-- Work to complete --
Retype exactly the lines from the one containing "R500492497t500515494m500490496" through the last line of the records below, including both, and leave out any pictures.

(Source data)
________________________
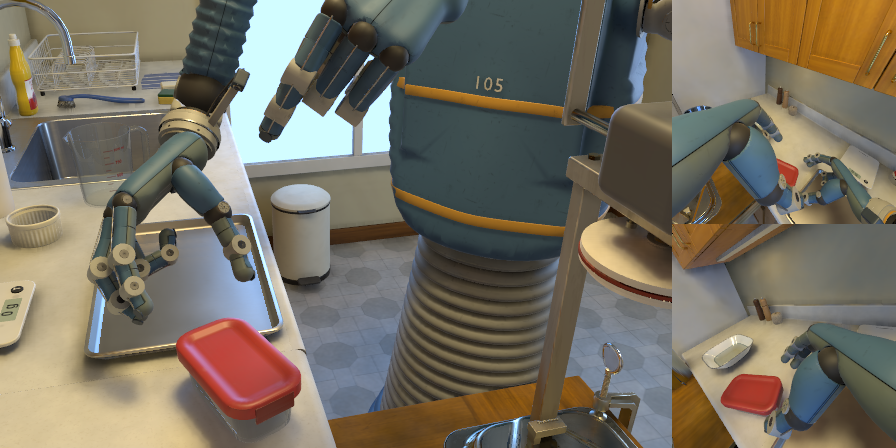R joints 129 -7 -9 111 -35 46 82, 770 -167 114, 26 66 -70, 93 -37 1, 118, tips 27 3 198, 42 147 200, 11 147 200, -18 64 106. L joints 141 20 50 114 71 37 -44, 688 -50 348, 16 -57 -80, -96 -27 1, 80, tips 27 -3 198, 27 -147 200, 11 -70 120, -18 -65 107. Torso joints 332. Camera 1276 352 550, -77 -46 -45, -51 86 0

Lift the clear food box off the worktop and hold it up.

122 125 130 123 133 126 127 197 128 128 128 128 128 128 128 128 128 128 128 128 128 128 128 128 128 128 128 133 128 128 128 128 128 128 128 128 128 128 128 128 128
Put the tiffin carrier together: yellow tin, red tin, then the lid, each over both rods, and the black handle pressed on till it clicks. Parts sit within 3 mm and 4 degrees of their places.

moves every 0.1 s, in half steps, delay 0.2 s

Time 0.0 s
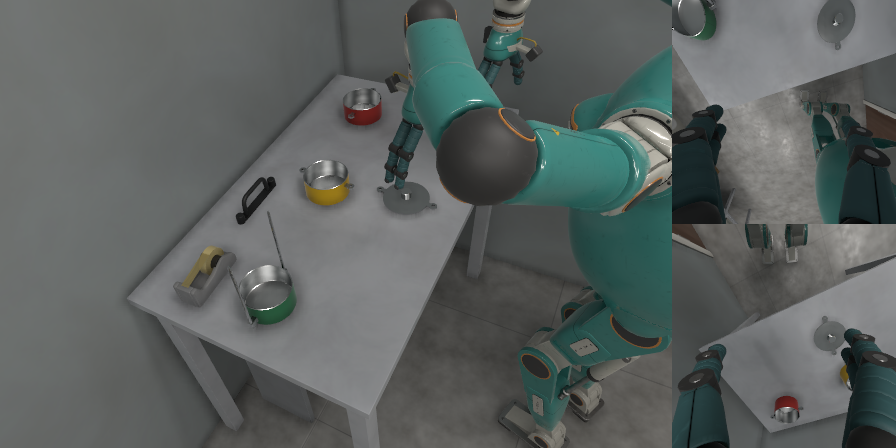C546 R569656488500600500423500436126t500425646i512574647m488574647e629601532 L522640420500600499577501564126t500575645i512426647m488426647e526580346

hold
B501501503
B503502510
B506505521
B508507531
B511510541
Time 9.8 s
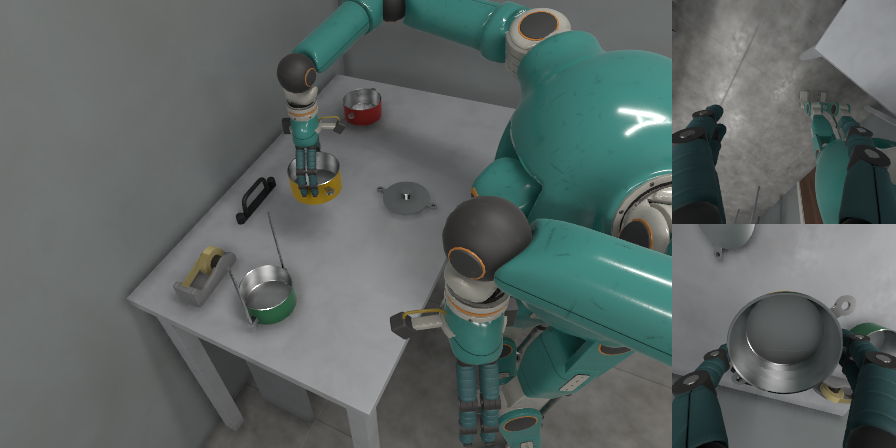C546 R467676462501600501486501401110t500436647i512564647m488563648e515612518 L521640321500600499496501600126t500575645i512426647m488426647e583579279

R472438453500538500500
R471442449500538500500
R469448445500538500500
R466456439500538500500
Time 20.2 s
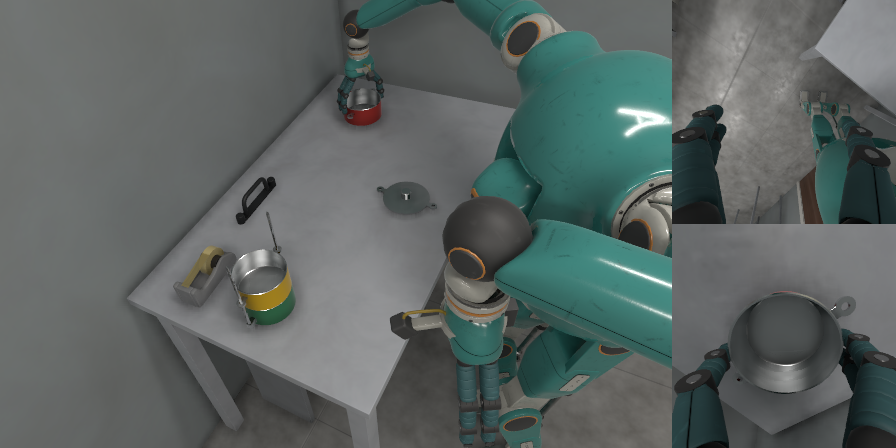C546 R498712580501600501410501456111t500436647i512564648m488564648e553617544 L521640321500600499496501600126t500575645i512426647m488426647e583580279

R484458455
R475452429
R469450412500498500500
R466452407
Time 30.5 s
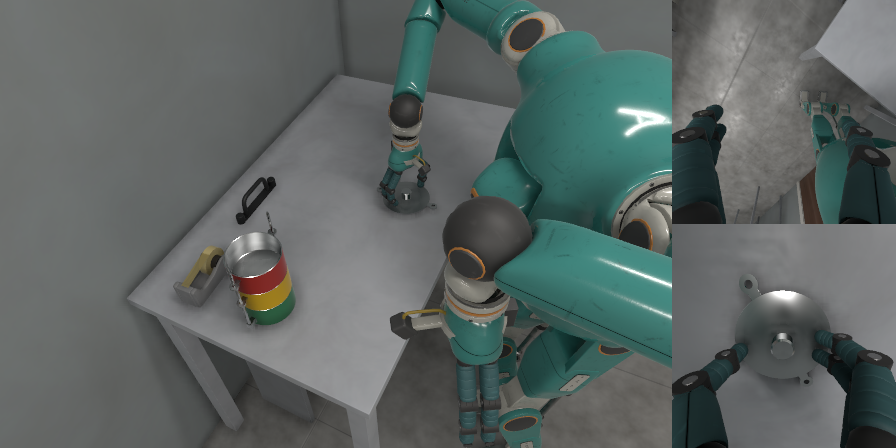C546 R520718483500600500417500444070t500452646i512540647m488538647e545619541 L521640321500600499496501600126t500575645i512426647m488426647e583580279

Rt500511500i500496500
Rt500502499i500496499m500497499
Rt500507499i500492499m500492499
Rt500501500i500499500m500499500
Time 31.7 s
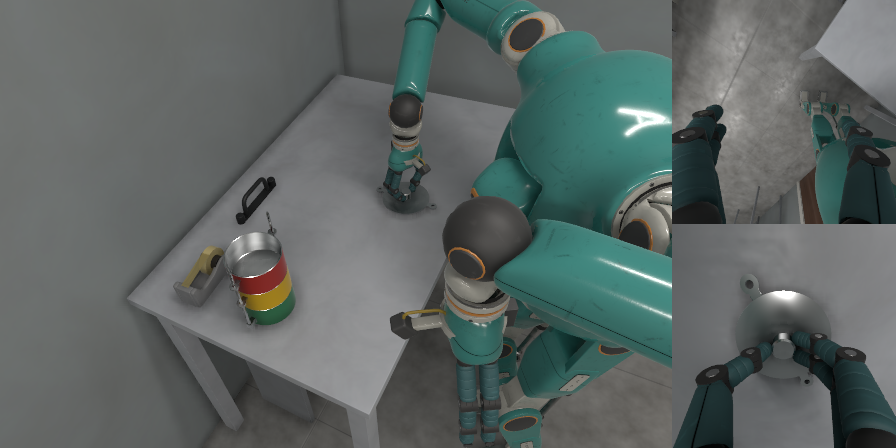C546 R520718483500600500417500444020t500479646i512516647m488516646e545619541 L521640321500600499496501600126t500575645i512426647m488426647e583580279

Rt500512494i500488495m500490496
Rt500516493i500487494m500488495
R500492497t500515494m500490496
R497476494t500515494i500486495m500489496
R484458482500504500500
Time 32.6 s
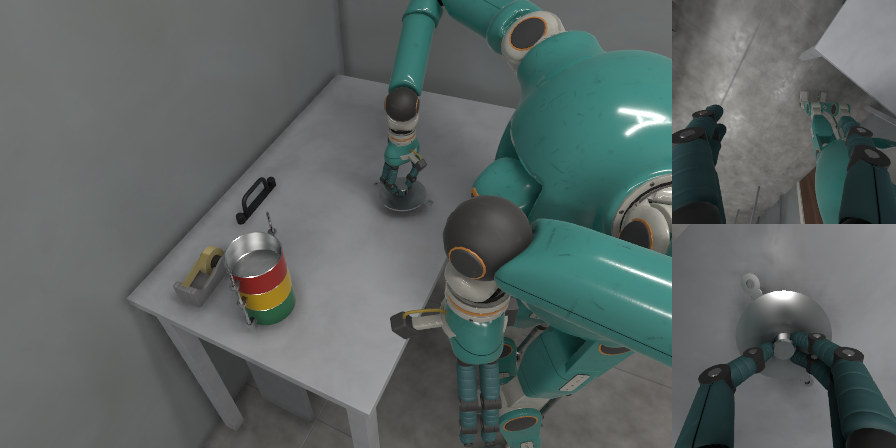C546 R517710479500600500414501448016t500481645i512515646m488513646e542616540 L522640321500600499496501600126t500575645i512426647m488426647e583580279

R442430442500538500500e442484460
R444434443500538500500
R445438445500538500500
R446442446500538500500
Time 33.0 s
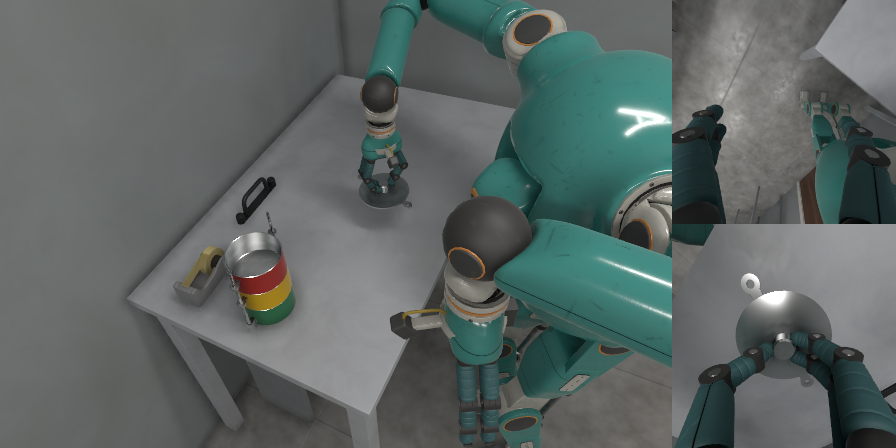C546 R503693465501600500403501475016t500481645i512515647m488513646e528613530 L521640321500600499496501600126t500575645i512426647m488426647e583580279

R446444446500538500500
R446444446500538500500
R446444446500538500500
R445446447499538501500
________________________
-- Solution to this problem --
R500492497t500515494m500490496
R497476494t500515494i500486495m500489496
R484458482500504500500
Time 32.6 s
C546 R517710479500600500414501448016t500481645i512515646m488513646e542616540 L522640321500600499496501600126t500575645i512426647m488426647e583580279

R442430442500538500500e442484460
R444434443500538500500
R445438445500538500500
R446442446500538500500
Time 33.0 s
C546 R503693465501600500403501475016t500481645i512515647m488513646e528613530 L521640321500600499496501600126t500575645i512426647m488426647e583580279

R446444446500538500500
R446444446500538500500
R446444446500538500500
R445446447499538501500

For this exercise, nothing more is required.